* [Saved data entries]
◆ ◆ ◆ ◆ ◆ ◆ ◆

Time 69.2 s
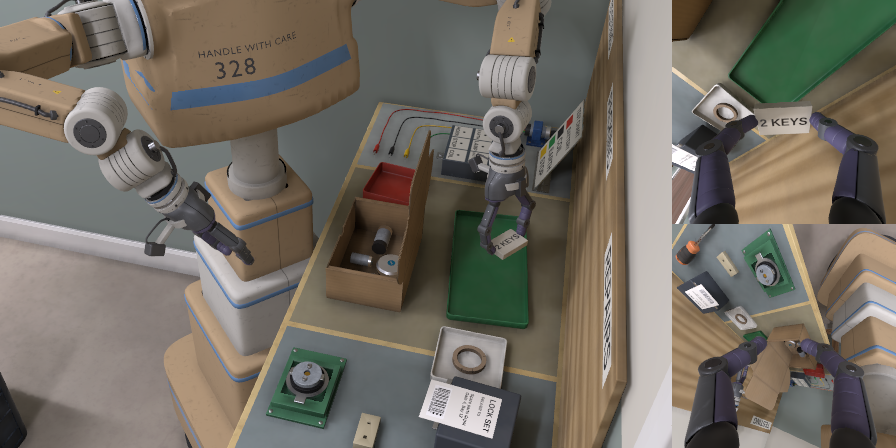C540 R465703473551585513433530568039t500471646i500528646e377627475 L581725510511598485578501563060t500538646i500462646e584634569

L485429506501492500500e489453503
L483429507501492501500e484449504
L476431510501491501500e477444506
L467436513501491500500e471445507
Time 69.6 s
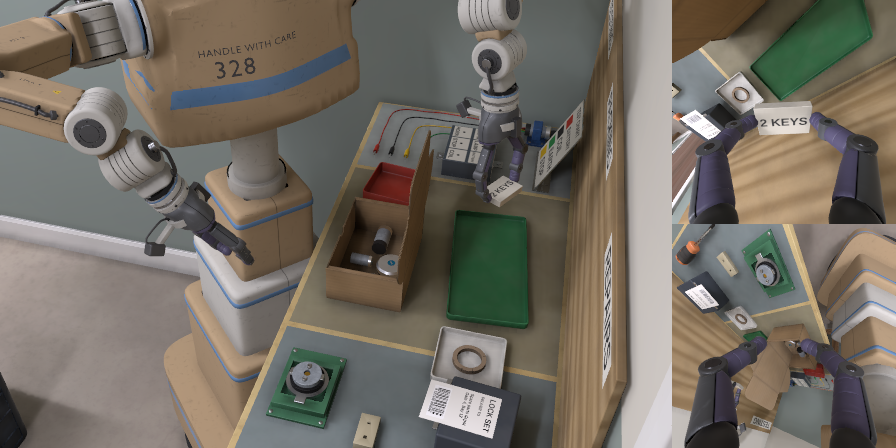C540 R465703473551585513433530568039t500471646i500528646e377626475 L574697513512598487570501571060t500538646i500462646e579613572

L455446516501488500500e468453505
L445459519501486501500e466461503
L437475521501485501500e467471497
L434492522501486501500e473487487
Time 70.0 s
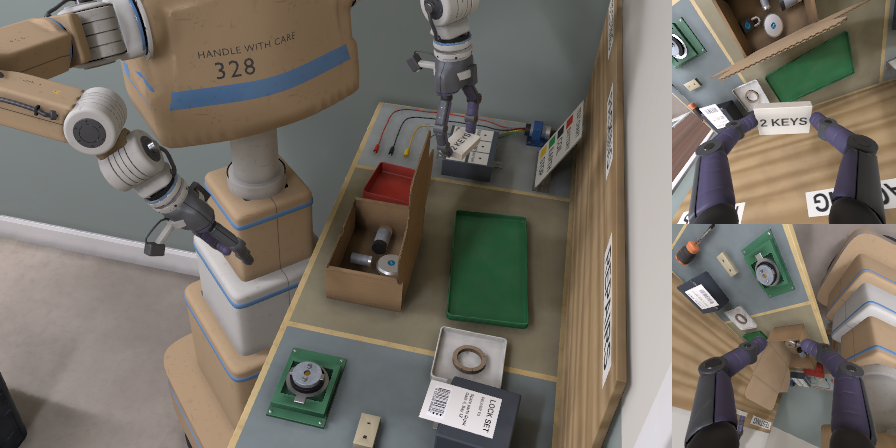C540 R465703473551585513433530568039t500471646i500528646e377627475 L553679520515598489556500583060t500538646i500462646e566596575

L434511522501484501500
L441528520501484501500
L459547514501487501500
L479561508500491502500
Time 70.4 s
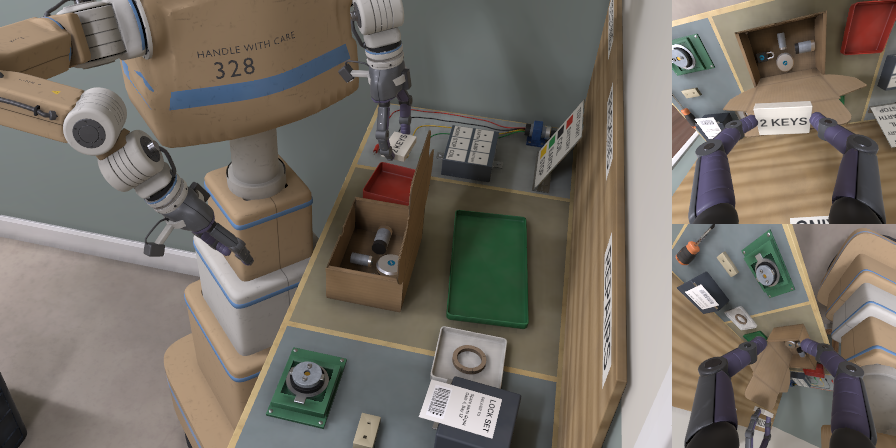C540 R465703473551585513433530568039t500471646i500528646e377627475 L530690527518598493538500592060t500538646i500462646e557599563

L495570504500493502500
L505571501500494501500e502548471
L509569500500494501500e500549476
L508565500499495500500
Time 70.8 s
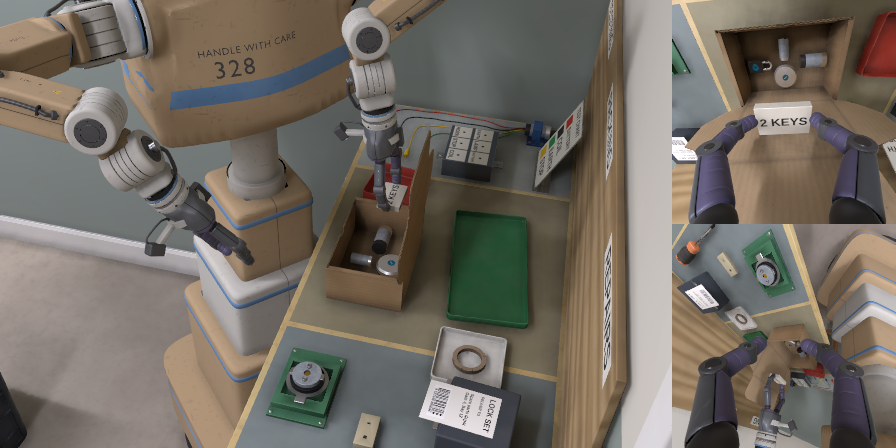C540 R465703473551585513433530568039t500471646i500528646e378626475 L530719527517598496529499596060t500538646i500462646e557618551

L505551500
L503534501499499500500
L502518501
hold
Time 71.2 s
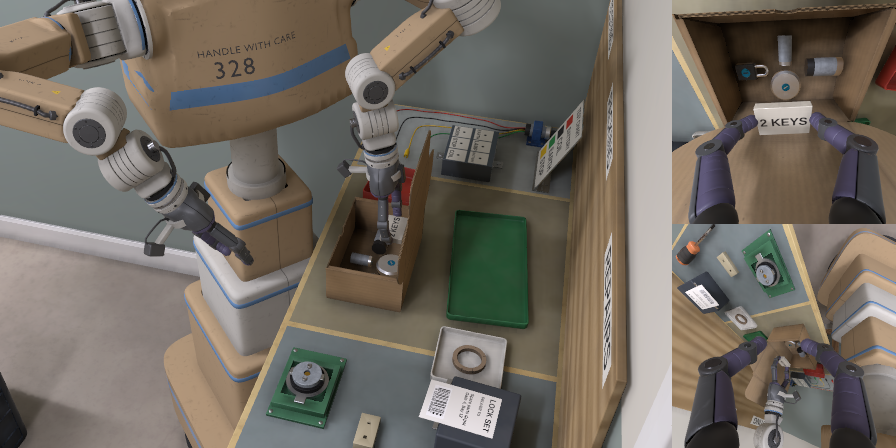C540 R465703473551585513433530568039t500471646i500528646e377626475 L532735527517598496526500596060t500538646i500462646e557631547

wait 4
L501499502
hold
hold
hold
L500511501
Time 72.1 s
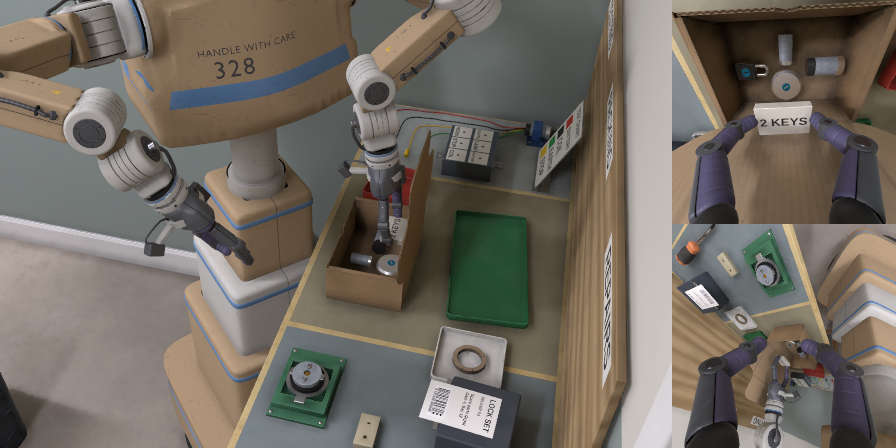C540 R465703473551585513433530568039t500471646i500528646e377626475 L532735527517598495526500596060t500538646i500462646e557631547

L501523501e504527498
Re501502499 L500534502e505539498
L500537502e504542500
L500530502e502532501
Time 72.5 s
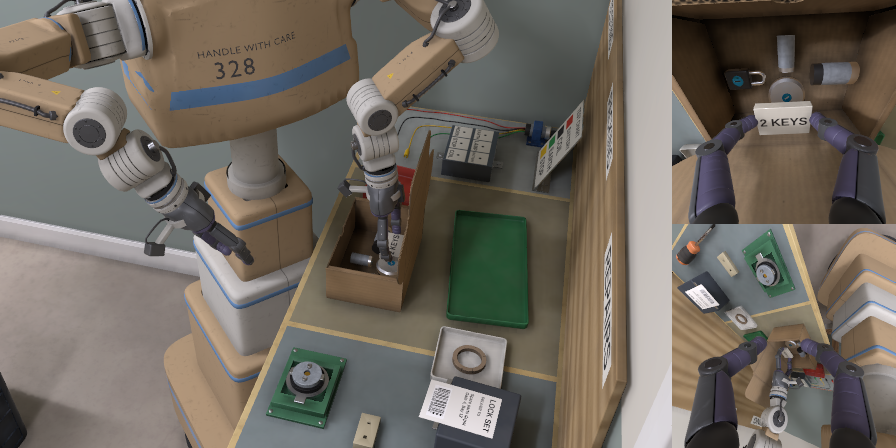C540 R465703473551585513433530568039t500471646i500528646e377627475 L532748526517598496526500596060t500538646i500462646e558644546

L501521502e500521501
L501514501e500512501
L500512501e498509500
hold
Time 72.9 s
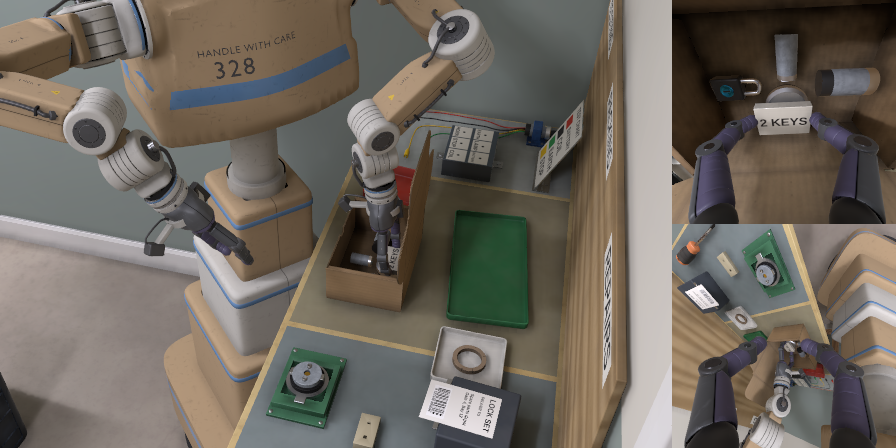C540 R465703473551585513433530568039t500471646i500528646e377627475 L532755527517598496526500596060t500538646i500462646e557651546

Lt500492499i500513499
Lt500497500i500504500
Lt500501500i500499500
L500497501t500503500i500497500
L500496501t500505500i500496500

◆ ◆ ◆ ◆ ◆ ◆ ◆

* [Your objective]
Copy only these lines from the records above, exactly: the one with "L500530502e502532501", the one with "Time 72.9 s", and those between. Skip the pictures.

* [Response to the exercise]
L500530502e502532501
Time 72.5 s
C540 R465703473551585513433530568039t500471646i500528646e377627475 L532748526517598496526500596060t500538646i500462646e558644546

L501521502e500521501
L501514501e500512501
L500512501e498509500
hold
Time 72.9 s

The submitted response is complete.